Make Your Dreams Come True

by Mrs. A. J. Wilder.

 

Now is the time to make garden! Anyone can be a successful gardener at this time of year and I know of no pleasanter occupation these cold, snowy days, than to sit warm and snug by the fire making garden with a pencil, in a seed catalog. What perfect vegetables we do raise in that way and so many of them! Our radishes are crisp and sweet, our lettuce tender and our tomatoes smooth and beautifully colored. Best of all, there is not a bug or worm in the whole garden and the work is so easily done.

In imagination we see the plants in our spring garden, all in straight, thrifty rows with the fruits of each plant and vine numerous and beautiful as the pictures before us. How near the real garden of next summer approaches the ideal garden of our winter fancies depends upon how practically we dream and how we work.

It is so much easier to plan than it is to accomplish. When I started my small flock of Leghorns a few years ago, a friend inquired as to the profits of the flock and, taking my accounts as a basis, he figured I would be a millionaire within five years. The five years are past, but alas, I am still obliged to be economical. there was nothing wrong with my friend's figuring, except that he left out the word "if" and that made all the difference between profits figured out on paper and those worked out by actual experience.

My Leghorns would have made me a millionaire—if the hens had performed according to schedule; if the hawks had loved field mice better than spring chickens; if I had been so constituted that I never became weary; if prices—but why enumerate? Because allowance for that word "if" was not made in the figuring, the whole result was wrong.

It is necessary that we dream now and then. No one ever achieved anything, from the smallest object to the greatest, unless the dream was dreamed first, yet those who stop at dreaming never accomplish anything. We must first see the vision in order to realize it; we must have the ideal or we cannot approach it; but when once the dream is dreamed it is time to wake up and "get busy." We must "do great deeds; not dream them all day long."

The dream is only the beginning. We'd starve to death if we went no further with that garden than making it by the fire in the seed catalog. It takes judgment to plant the seeds at the right time, in the right place, and hard digging to make them grow, whether in the vegetable garden or in the garden of our lives. The old proverb says, "God helps the man who helps himself," and I know that success in our undertakings can be made into a habit.

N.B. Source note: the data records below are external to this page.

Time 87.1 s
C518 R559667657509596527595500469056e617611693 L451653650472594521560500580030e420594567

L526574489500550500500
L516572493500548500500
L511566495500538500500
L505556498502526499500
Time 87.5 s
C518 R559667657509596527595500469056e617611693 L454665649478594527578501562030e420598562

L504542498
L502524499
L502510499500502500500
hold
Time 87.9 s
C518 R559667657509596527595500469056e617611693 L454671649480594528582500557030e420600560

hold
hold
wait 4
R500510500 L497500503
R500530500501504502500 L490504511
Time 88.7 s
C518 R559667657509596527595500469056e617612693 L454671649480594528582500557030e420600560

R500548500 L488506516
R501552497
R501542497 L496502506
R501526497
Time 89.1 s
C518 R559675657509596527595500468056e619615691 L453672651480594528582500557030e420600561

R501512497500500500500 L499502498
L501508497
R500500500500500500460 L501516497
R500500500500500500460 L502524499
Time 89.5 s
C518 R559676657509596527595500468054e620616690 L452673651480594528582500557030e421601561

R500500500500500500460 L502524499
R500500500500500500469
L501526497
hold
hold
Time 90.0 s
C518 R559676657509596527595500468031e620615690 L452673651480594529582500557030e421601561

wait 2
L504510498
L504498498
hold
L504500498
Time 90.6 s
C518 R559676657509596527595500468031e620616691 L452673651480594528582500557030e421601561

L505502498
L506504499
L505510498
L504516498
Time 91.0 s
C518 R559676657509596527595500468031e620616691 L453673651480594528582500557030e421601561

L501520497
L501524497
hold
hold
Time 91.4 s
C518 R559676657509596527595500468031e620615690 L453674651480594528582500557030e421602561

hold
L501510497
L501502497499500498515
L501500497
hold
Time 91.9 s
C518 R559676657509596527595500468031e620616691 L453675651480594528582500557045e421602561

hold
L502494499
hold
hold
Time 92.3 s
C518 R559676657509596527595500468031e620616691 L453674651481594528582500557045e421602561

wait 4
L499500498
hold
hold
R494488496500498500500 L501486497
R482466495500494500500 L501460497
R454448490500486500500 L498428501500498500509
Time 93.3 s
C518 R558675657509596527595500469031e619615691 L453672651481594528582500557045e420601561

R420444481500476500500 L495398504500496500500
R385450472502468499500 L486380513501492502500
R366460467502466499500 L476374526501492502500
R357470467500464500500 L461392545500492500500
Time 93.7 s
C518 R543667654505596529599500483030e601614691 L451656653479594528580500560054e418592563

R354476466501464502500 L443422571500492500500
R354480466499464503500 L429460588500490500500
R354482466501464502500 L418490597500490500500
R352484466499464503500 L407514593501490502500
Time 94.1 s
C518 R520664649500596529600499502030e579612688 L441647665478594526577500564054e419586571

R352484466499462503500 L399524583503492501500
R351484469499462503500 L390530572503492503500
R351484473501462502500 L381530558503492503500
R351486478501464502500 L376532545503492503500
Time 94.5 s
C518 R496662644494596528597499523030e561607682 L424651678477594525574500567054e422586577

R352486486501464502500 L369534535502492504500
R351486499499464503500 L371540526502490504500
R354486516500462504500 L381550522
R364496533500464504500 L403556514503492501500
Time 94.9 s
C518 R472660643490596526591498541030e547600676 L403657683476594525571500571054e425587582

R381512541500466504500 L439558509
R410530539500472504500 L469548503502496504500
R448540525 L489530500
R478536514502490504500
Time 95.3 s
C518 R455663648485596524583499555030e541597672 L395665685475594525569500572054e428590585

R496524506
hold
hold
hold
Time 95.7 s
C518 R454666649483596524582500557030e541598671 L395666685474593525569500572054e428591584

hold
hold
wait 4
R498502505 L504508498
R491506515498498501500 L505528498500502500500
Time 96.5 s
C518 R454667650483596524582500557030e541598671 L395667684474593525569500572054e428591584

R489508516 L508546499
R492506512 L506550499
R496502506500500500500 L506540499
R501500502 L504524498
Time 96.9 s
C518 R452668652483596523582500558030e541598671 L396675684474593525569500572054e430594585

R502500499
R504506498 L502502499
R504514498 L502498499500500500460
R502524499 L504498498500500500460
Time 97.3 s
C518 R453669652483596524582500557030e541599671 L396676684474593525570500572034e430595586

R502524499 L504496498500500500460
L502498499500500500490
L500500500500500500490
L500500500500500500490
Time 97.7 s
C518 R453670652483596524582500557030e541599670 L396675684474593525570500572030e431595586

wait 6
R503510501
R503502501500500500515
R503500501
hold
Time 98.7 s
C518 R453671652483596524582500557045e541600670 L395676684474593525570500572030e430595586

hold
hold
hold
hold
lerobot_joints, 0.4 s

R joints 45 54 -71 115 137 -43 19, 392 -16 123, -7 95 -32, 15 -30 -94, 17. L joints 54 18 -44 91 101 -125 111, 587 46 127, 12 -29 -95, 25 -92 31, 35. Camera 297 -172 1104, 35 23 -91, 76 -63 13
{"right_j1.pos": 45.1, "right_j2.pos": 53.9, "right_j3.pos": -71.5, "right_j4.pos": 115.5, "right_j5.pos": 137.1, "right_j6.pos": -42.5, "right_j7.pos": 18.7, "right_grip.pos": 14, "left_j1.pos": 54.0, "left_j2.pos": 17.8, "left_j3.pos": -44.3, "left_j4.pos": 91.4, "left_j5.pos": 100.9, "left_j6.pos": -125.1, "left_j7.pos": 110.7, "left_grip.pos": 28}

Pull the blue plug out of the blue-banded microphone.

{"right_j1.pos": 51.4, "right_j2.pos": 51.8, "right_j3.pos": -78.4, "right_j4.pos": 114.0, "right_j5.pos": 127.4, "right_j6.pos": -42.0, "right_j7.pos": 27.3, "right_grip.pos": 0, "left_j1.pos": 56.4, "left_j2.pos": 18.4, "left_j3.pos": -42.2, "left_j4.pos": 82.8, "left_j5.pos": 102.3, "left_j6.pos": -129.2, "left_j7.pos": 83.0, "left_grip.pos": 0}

We can work our dreams out into realities if we try, but we must be willing to make the effort. Things that seem easy of accomplishment in dreams require a good common sense to put on a working basis and a great deal of energy to put thru to a successful end. When we make our dream gardens we must take into account the hot sun and the blisters on our hand; we must make allowance for and guard against the "ifs" so that when the time to work has come they will not be of so much importance.

We may dream those dreams of a farm of our own; of a comfortable home; of that education we are going to have and those still more excellent dreams of the brotherhood of man and liberty and justice for all; then let us work to make this "the land where dreams come true."